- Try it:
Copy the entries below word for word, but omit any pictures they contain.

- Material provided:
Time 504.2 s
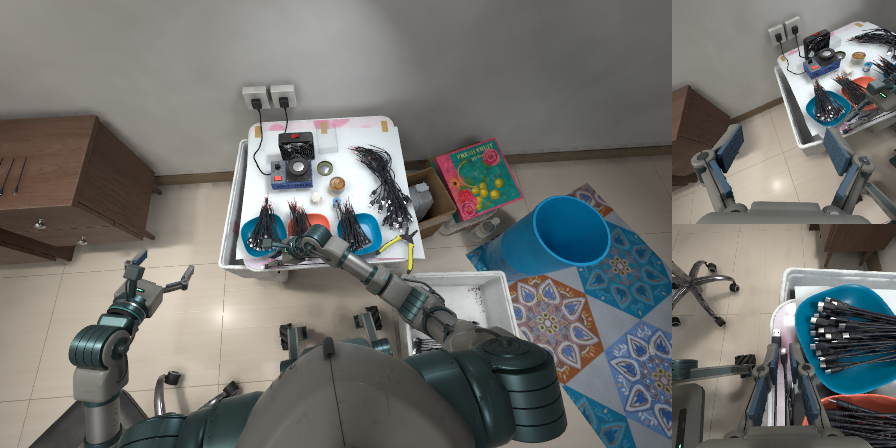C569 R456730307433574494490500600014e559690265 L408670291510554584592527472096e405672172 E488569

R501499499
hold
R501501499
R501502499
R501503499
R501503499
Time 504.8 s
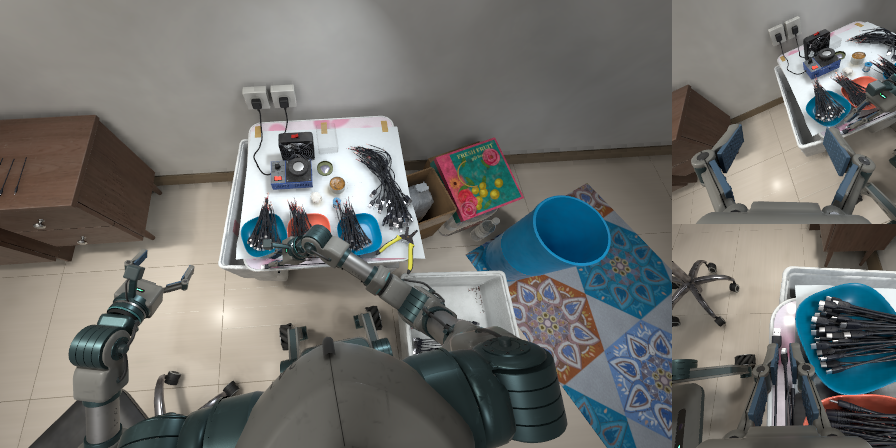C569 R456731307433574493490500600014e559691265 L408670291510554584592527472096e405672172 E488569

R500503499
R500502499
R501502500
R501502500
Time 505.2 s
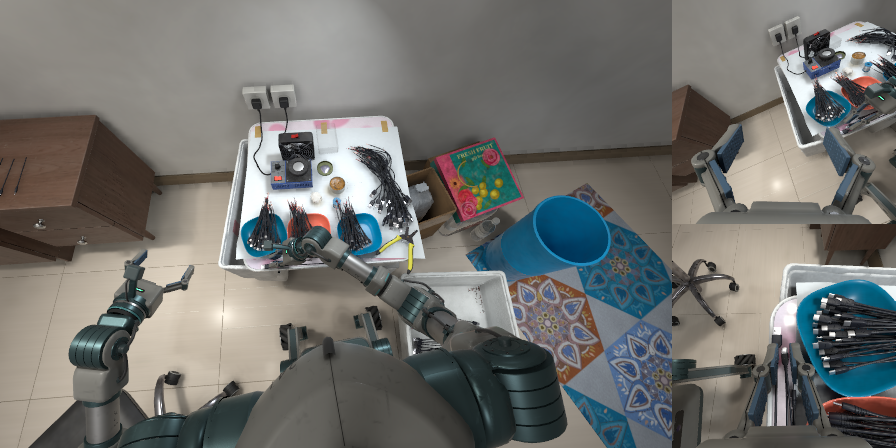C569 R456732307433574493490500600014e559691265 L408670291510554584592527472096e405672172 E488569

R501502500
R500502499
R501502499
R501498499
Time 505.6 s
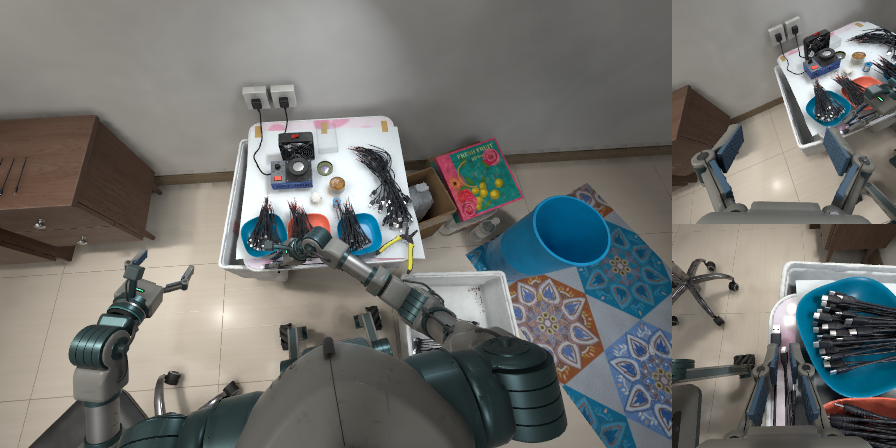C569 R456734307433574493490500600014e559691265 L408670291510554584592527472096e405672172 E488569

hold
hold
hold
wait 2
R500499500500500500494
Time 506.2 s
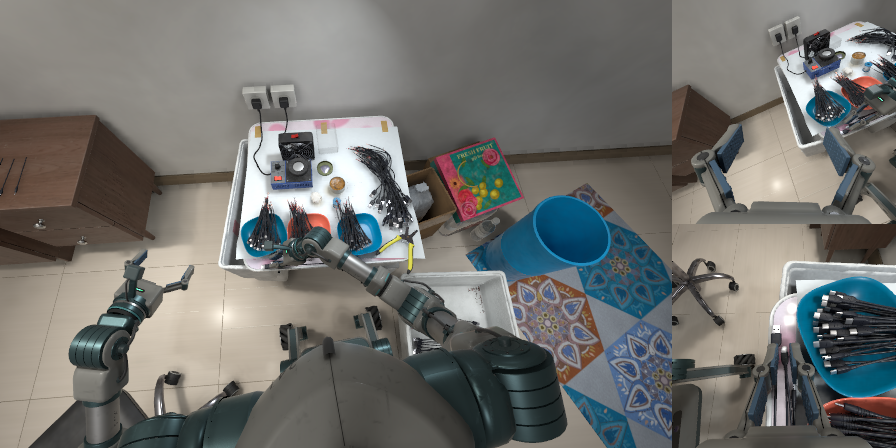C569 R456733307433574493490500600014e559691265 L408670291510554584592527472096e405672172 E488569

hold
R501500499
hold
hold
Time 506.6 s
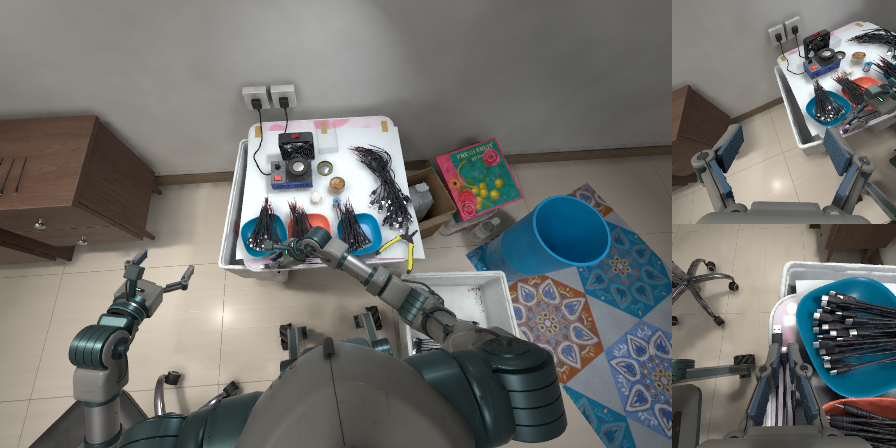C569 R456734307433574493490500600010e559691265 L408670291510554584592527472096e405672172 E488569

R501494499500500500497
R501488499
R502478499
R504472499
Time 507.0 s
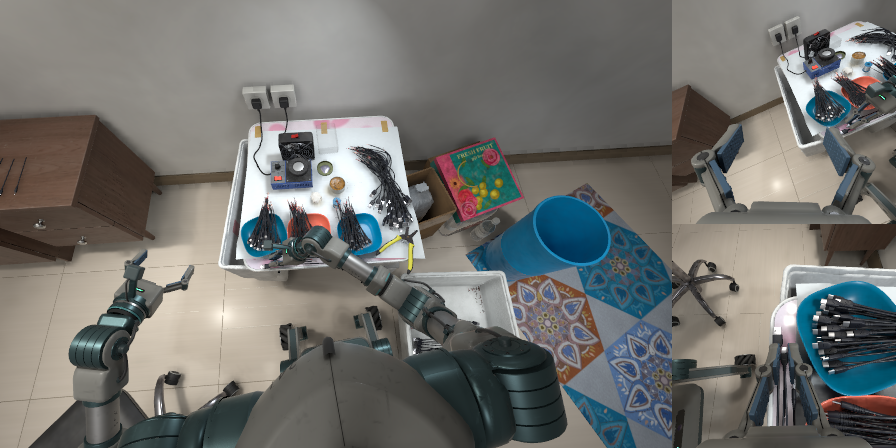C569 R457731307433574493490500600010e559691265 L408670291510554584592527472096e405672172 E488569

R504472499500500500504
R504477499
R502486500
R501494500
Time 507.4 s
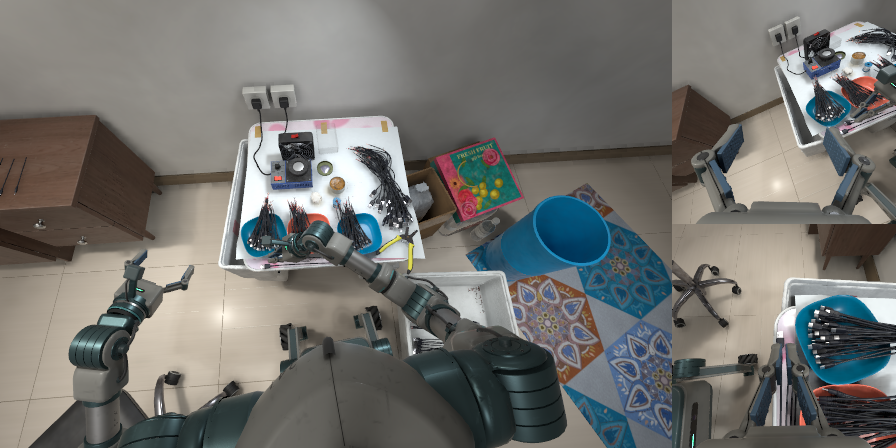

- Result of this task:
Time 504.2 s
C569 R456730307433574494490500600014e559690265 L408670291510554584592527472096e405672172 E488569

R501499499
hold
R501501499
R501502499
R501503499
R501503499
Time 504.8 s
C569 R456731307433574493490500600014e559691265 L408670291510554584592527472096e405672172 E488569

R500503499
R500502499
R501502500
R501502500
Time 505.2 s
C569 R456732307433574493490500600014e559691265 L408670291510554584592527472096e405672172 E488569

R501502500
R500502499
R501502499
R501498499
Time 505.6 s
C569 R456734307433574493490500600014e559691265 L408670291510554584592527472096e405672172 E488569

hold
hold
hold
wait 2
R500499500500500500494
Time 506.2 s
C569 R456733307433574493490500600014e559691265 L408670291510554584592527472096e405672172 E488569

hold
R501500499
hold
hold
Time 506.6 s
C569 R456734307433574493490500600010e559691265 L408670291510554584592527472096e405672172 E488569

R501494499500500500497
R501488499
R502478499
R504472499
Time 507.0 s
C569 R457731307433574493490500600010e559691265 L408670291510554584592527472096e405672172 E488569

R504472499500500500504
R504477499
R502486500
R501494500
Time 507.4 s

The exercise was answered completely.